1 Introduction

1.1 What does your theory say about your data?

If you are reading this book, I can assume that you are interested in estimating an economic model of how people behave in a particular environment. But what does it mean to “estimate” an economic model? When we talk of estimating models, we usually mean econometric models. For example we might estimate the coefficients \(\beta\) in a linear regression model:

\[ Y_i=\beta_0+\beta_1X_i+\epsilon_i \]

From my perspective, this equation is a model for how (say) treatment conditions in an experiment \(X_i\) influence choices made by the experiment’s participants \(Y_i\). The model assumes a linear relationship between \(X\) and \(Y\). The parameters of this model \((\beta_0,\beta_1)^\top\) describe the specific linear relationship that exists in the data, and our goal in linear regression is to estimate (and hopefully interpret) these parameters. While there are some special cases in which our theory will tell us that there should be a linear relationship between \(X\) and \(Y\),1 this framework is woefully limiting relative to the rich set of economic models we might want to take to our data. Instead, we need a framework for translating our theoretical ideas about how our participants might behave into probabilistic predictions about what the data these participants generate will look like.

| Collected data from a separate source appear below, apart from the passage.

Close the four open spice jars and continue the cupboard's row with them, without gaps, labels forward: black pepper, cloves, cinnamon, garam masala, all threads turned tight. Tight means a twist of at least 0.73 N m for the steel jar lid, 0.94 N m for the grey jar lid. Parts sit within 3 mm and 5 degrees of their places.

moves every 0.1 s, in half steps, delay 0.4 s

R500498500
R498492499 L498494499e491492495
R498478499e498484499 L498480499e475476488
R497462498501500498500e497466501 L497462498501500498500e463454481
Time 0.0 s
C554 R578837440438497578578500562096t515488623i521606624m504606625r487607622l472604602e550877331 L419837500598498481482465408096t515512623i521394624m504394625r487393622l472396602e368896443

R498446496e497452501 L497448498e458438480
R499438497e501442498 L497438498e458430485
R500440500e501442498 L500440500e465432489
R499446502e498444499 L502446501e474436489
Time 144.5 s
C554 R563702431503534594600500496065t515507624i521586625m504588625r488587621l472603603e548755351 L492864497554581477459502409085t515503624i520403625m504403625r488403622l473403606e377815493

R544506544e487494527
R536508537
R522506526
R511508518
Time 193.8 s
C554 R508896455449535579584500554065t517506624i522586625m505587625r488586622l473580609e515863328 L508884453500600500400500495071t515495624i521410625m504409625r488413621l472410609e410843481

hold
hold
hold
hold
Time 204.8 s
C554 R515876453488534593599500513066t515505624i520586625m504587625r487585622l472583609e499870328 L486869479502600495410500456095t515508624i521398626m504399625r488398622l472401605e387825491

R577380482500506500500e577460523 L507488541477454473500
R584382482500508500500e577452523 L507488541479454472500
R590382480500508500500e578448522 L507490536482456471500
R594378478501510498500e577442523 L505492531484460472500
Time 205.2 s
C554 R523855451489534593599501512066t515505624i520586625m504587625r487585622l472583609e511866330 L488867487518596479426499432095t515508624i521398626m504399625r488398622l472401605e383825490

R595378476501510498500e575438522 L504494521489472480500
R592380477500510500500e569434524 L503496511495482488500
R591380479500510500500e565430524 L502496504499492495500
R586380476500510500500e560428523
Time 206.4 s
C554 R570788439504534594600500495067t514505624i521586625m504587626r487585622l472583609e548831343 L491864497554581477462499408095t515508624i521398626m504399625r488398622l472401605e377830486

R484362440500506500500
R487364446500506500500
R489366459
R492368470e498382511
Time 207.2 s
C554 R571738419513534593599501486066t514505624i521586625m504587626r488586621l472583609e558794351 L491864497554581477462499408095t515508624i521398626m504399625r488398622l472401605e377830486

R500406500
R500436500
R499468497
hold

To fix ideas, suppose that in our experiment, we elicit participants’ risk preferences using an investment task:

You are endowed with 100 tokens, and can invest any amount of these tokens in a lottery. You have a chance of \(1/2\) (50%) to win [\(X\)] times the tokens you bet on the lottery, and a \(1/2\) (50%) chance that these tokens are lost. (adapted from Bland (2019))

We have an economic model, expected utility maximization, that makes predictions in this environment. Specifically, let \(y^*\) be the number of tokens that a participant chooses to invest, then they will choose \(y^*\) such that:

\[ y^*=\arg\max_{y\in[0,100]}\left\{0.5 u(100-y)+0.5 u(100-y + Xy)\right\} \]

where \(u(x)\) is the participant’s utility function over certain amounts of money. We further make the simplifying assumption that this utility function takes on the constant relative risk-aversion functional form:

\[ u(x)=\frac{x^{1-r}}{1-r} \]

From here, we can solve the maximization problem using the first-order condition (please bear with me, I like to show my working):

\[ \begin{aligned} \max_{y\in[0,100]}&\left\{0.5 \frac{(100-y)^{1-r}}{1-r}+0.5 \frac{(100-y + Xy)^{1-r}}{1-r}\right\}\\ 0&=-0.5(100-y^*)^{-r}+0.5(X-1)(100-y^*+Xy^*)^{-r}\\ (100-y^*)^{-r}&=(X-1)(100+(X-1)y^*)^{-r}\\ y^*&=\frac{100(1-(X-1)^{-1/r})}{(X-1)^{1-1/r}+1} \end{aligned} \]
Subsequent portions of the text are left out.